I woke this morning to learn one of my sisters very best friends unexpectedly passed away yesterday.  There is nothing that takes that sting.  She was young, still a newly wed, a kind and gentle soul and good human too.  My sister, who is a fragile soul is struggling with time today.  Why now?

But time isn’t our own. 

Wether you believe in God, or Allah, or Buddha, or the Universe, or something all together different, or nothing at all, you learn time does not belong to you. We are travellers, all on our own road, all on the same road, our time is finite.

How do you use it?

So the question becomes… if we know our time is finite, we have no control of how much we have, or dont’ have; how do we choose to use it?

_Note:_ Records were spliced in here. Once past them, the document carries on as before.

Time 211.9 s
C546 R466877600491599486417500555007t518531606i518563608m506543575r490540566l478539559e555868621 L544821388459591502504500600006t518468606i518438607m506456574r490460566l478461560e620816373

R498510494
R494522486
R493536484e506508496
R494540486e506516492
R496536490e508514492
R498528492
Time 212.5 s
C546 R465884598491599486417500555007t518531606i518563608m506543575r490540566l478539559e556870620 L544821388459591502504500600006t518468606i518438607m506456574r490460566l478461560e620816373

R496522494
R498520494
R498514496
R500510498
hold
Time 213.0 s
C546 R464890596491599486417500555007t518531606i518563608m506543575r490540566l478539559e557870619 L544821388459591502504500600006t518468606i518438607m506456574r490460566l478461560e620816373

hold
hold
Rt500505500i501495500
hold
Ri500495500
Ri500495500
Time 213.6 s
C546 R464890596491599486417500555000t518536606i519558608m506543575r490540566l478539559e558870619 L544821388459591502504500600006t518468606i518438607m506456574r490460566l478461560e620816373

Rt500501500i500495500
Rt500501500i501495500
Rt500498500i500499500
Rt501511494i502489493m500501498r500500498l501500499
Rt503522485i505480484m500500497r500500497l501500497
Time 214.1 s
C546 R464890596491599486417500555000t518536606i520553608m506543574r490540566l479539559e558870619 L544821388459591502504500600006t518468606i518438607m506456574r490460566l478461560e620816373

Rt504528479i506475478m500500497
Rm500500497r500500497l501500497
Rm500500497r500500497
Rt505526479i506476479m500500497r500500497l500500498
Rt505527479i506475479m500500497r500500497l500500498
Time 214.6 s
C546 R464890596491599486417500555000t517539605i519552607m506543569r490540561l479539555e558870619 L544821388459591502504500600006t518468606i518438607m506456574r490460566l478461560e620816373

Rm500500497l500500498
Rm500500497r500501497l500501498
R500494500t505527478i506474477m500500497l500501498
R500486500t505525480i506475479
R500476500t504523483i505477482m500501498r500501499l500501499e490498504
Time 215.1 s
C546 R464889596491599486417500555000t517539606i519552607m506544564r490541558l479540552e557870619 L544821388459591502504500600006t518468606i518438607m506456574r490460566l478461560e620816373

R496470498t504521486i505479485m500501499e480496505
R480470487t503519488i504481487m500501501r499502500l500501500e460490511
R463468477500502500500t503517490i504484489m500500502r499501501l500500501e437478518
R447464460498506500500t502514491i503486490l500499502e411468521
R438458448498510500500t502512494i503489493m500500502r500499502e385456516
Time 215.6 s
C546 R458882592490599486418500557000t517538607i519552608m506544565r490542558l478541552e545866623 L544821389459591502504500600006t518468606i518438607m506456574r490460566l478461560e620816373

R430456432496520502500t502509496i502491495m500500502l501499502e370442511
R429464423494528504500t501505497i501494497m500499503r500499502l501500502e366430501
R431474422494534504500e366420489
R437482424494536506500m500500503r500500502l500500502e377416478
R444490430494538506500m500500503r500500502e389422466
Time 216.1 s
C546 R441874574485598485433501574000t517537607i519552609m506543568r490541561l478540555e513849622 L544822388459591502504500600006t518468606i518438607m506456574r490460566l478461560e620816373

After my Facebook sabbatical, I am still amazed to see how much of our time is spent in disagreement, spent in anger, spent on idle and sometimes inane arguments.  We spend countless hours posting the greatness of our existence rather than just experiencing it just for the sake of doing so, and not to see how many ‘likes’ we can get.  Now, please do not misunderstand, this is not a soapbox rant, rather an experience with reality and my desire to spend my time in ways that are more meaningful.  I hope you will to.

“Yesterday is gone. Tomorrow has not yet come. We have only today. Let us begin.”